I may have thought up a way to expand my paper on philosophy and music. The paper ends (awkwardly) by suggesting that John Cage's work (and that of others) exists in the margin between music and non-music, and that this margin of undefinability is created by the (often gendered) reification of "true" music. (I don't spend enough time discussing the positive, that is to say generative, side of this process. I think I give the impression that I am damning the entire enlightenment tradition, but it is important to note that it is through that tradition that the margin can be created. Apologist?)

I would like to take some time to refine this position. I may have inadvertently implied that Cage's habitation of the margin is a result of his status in the avant-garde. Were this the case, composers from Schoenberg to Lachenmann would sit in this same place.

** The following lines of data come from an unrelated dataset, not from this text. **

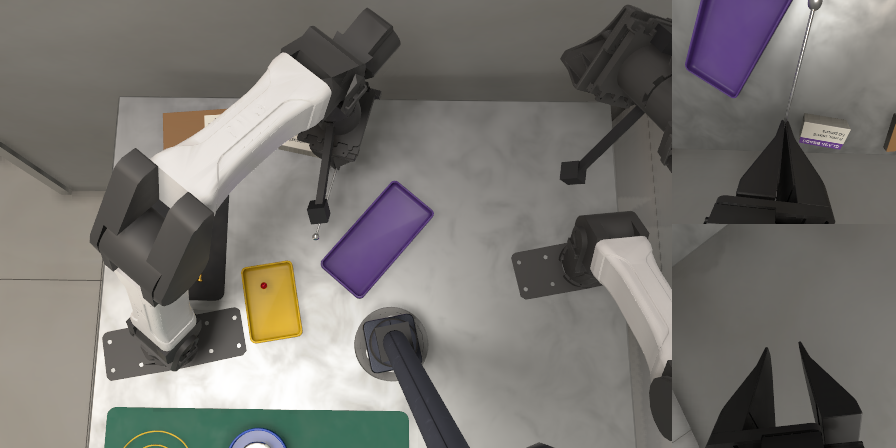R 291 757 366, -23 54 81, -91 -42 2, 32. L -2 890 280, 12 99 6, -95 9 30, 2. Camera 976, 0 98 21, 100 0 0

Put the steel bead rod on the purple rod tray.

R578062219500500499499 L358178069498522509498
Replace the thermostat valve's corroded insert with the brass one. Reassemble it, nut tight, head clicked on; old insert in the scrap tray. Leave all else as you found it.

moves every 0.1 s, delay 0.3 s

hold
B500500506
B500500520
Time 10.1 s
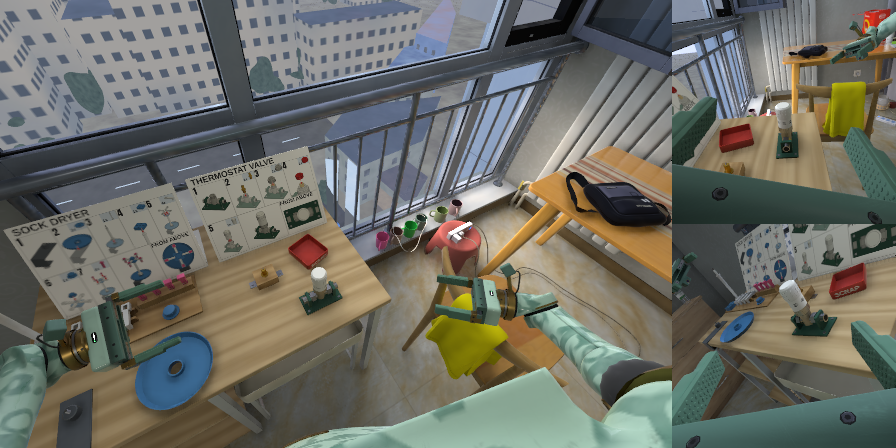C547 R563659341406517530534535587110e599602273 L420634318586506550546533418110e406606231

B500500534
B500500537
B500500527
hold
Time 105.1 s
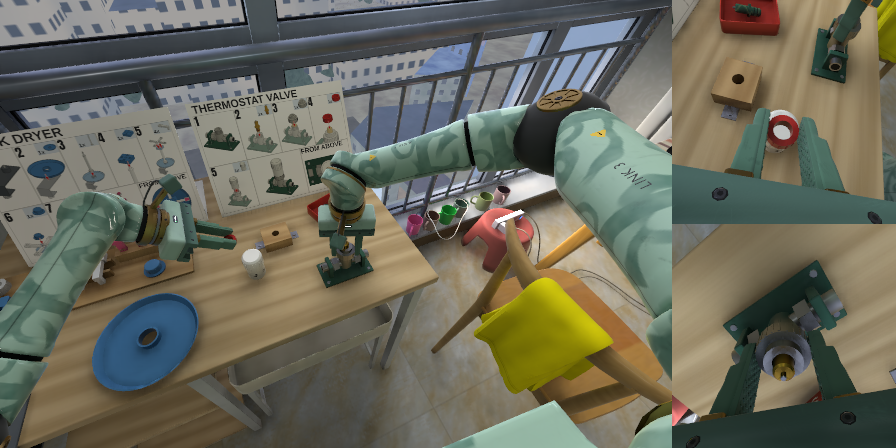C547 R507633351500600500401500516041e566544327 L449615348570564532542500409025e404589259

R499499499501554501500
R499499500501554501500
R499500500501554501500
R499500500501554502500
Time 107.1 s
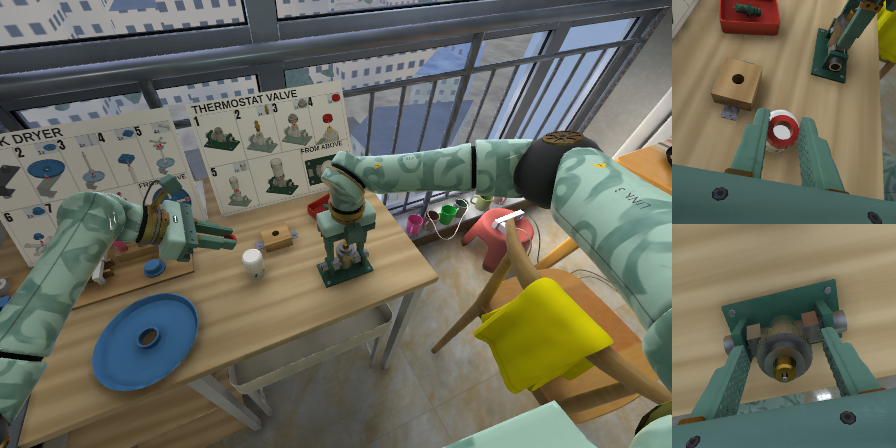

But I don't think that works. What I'd like to do is use the writings of Schoenberg to establish his debt to Hegelian thought as well as the 19th century German organicists, such as Goethe (articles have been written on this, so I won't need to do too much original reading, which will ease some of my burden). I'd also like to spend some time with Adorno's "Vers une musique informelle" to distinguish between the late Darmstaat serialists, whose debt is to Hegel and Marx, and Cage. Is it problematic here merely to point at debt as evidence? I think so. Especially since Cage's debt is supposedly to Zen Buddhism, the genealogy of which is utterly foreign to me.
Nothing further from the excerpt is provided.